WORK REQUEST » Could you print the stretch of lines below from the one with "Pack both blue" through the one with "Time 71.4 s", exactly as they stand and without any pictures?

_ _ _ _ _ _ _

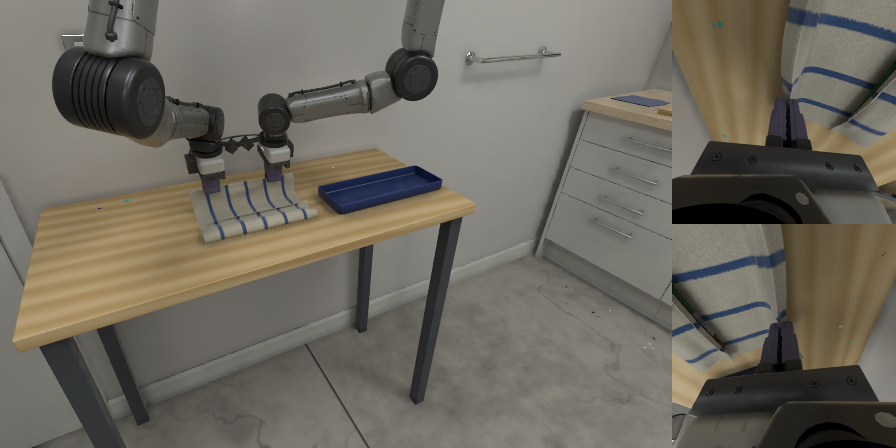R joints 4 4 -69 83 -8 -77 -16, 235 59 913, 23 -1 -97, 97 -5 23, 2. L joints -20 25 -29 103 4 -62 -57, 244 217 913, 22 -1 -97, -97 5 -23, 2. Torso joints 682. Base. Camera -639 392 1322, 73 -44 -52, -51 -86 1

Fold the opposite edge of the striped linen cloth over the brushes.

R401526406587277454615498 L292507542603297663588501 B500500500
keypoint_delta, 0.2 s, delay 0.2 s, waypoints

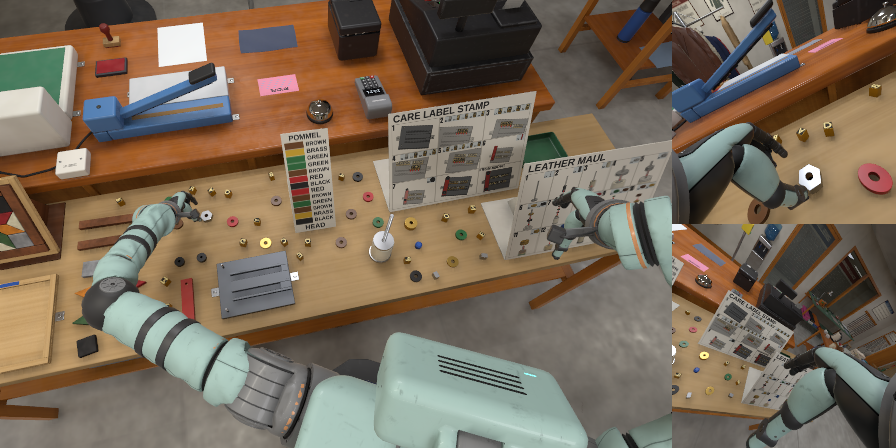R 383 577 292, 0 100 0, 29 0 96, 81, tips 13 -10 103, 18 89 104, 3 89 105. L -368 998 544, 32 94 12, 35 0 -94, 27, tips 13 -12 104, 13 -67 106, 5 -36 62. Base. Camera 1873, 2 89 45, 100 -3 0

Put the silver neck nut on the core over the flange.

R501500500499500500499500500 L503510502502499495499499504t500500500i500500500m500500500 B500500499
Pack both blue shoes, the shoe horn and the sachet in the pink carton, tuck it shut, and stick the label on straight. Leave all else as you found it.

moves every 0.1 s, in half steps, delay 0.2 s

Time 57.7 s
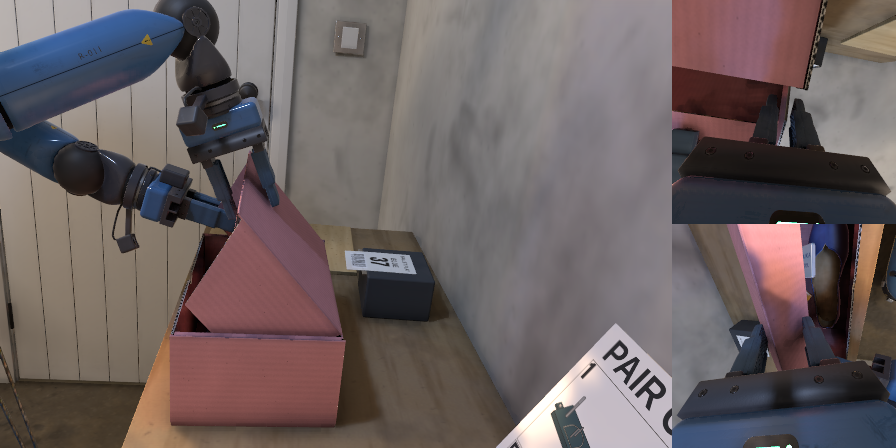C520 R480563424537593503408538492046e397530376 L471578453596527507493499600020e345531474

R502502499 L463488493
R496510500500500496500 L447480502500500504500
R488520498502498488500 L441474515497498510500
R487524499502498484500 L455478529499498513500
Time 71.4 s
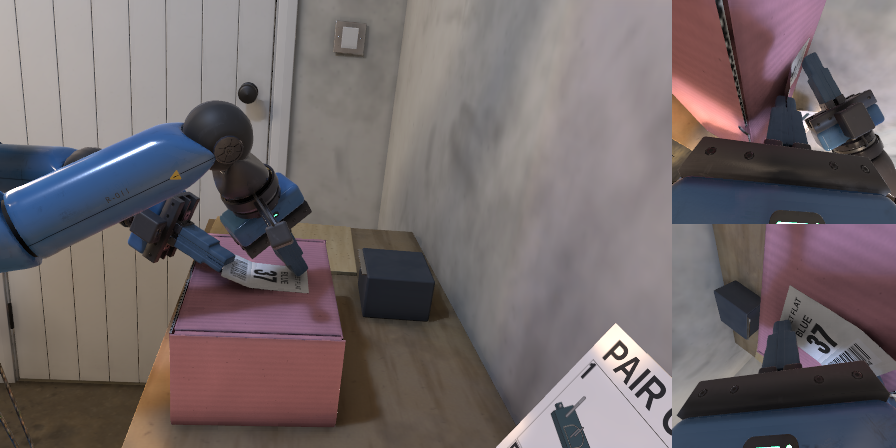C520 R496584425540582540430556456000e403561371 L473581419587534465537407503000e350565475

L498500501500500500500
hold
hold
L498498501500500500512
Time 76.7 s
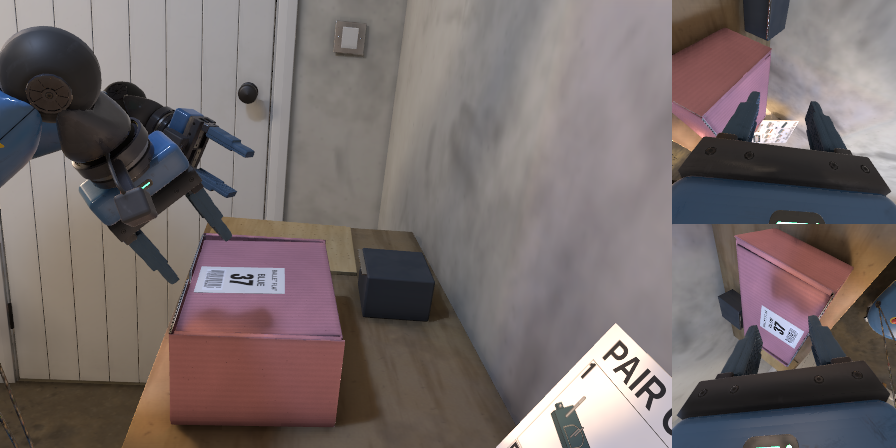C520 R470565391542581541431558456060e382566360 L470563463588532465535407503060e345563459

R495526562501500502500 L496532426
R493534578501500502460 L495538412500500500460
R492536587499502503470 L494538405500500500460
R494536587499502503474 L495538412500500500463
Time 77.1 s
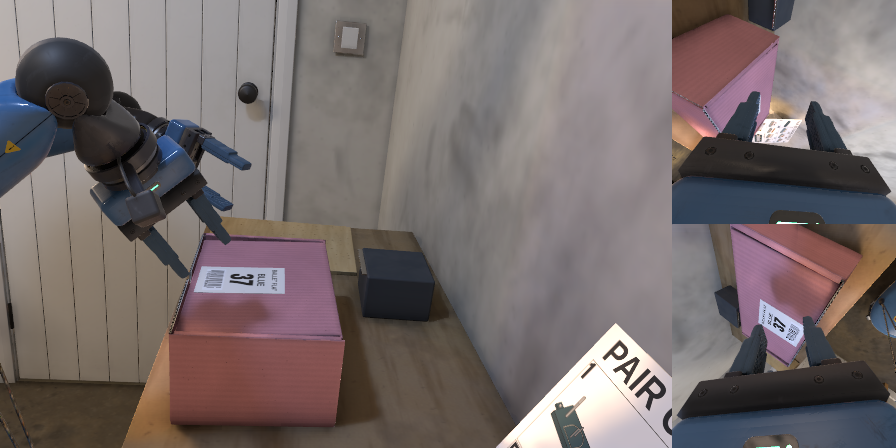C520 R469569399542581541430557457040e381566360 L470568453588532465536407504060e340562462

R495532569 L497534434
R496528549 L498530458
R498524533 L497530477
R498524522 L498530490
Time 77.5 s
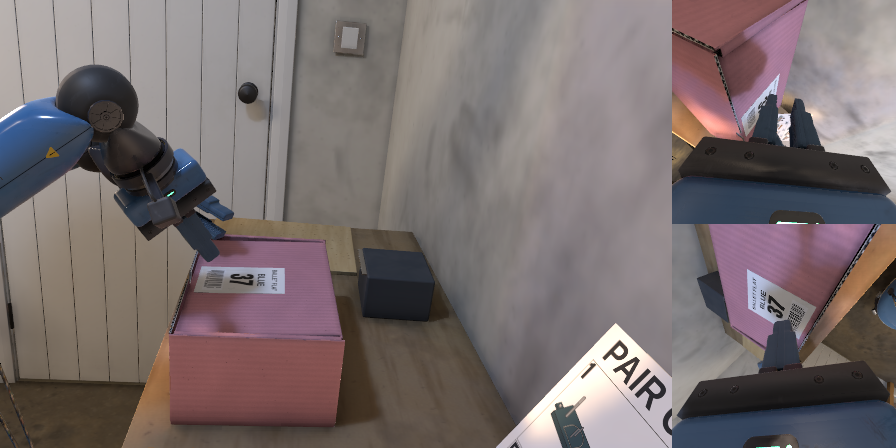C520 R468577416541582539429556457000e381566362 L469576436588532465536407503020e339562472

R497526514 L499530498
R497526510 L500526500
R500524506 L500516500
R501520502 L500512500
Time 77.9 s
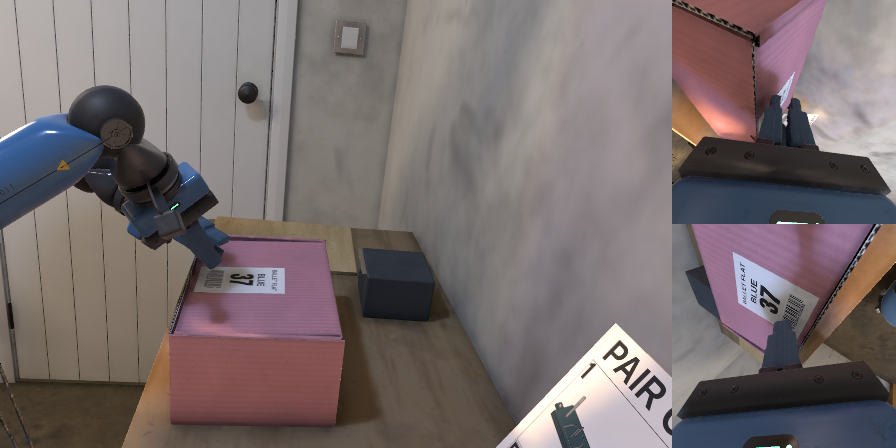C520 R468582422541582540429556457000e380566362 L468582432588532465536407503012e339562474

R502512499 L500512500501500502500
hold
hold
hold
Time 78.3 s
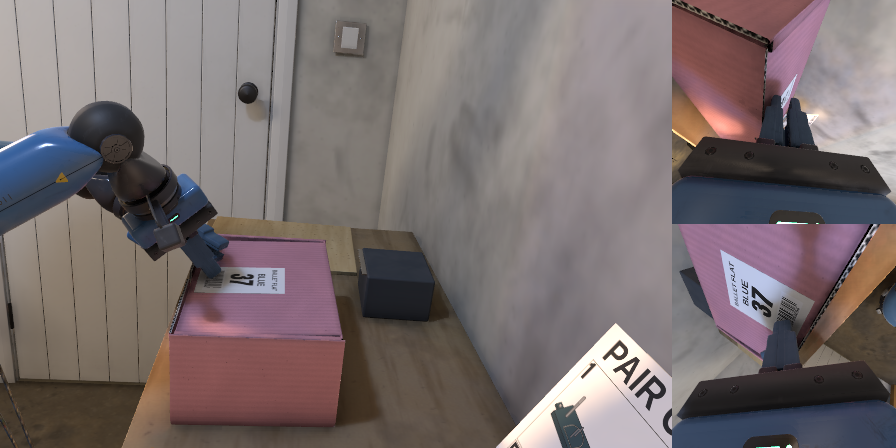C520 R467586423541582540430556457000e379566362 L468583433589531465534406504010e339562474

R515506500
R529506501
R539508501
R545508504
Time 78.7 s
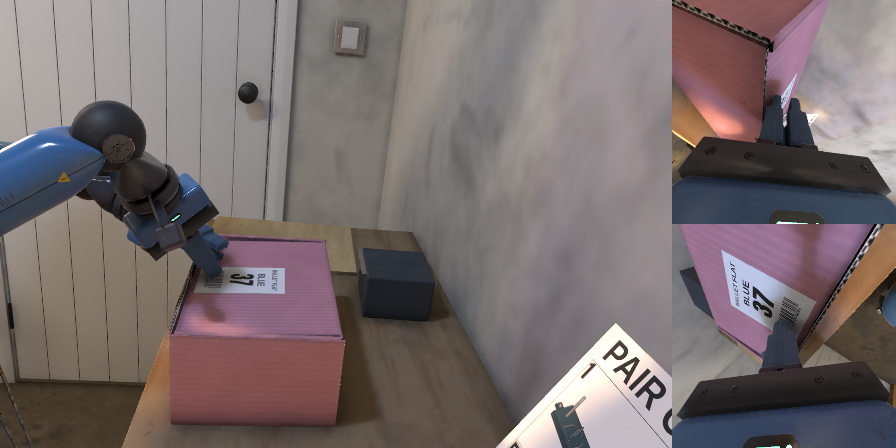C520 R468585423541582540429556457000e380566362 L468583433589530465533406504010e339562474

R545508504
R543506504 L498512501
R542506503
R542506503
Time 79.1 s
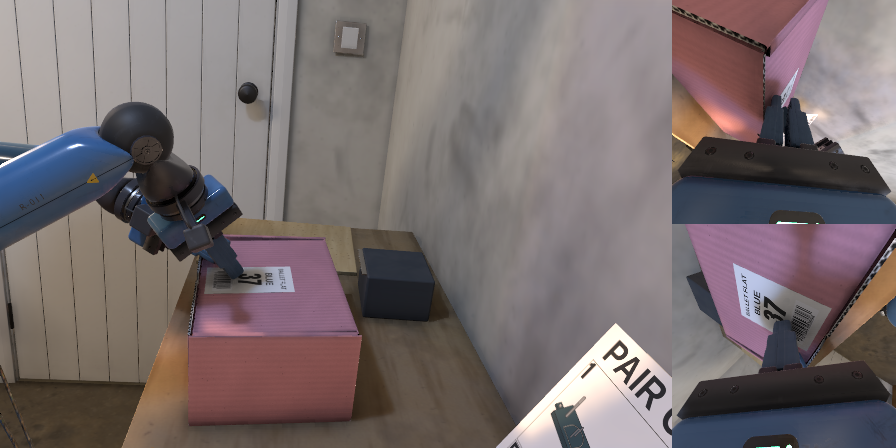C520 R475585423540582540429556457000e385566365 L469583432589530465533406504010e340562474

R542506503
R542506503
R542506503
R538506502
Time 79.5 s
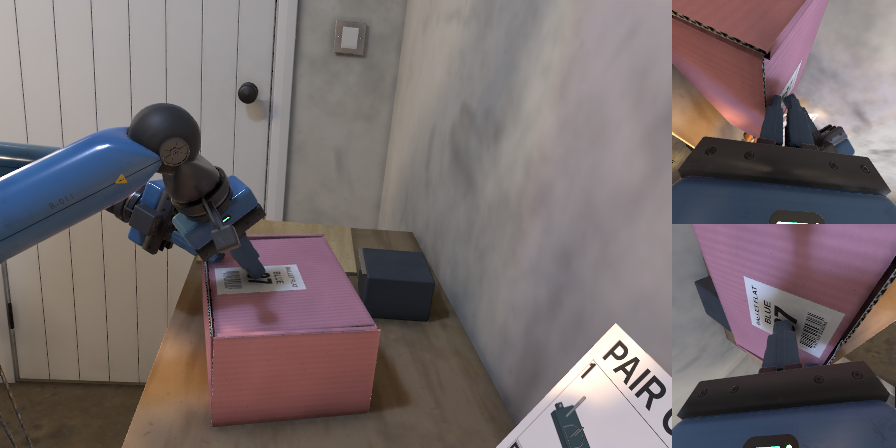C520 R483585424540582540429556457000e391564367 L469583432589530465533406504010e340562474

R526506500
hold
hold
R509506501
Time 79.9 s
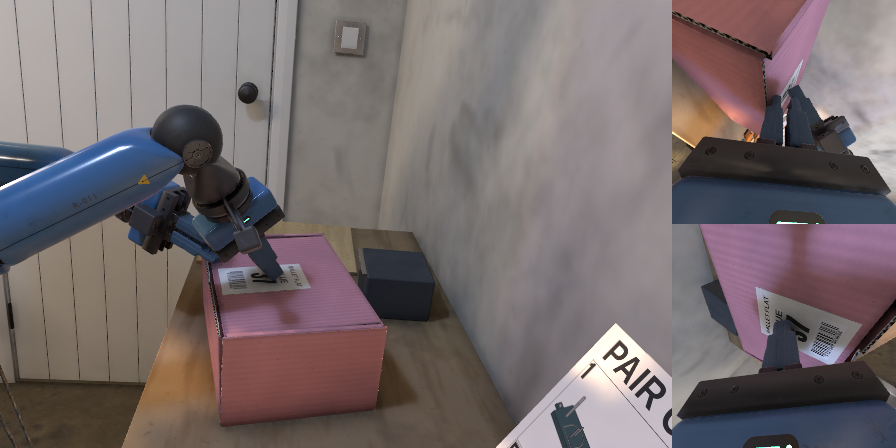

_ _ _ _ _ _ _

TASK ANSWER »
Pack both blue shoes, the shoe horn and the sachet in the pink carton, tuck it shut, and stick the label on straight. Leave all else as you found it.

moves every 0.1 s, in half steps, delay 0.2 s

Time 57.7 s
C520 R480563424537593503408538492046e397530376 L471578453596527507493499600020e345531474

R502502499 L463488493
R496510500500500496500 L447480502500500504500
R488520498502498488500 L441474515497498510500
R487524499502498484500 L455478529499498513500
Time 71.4 s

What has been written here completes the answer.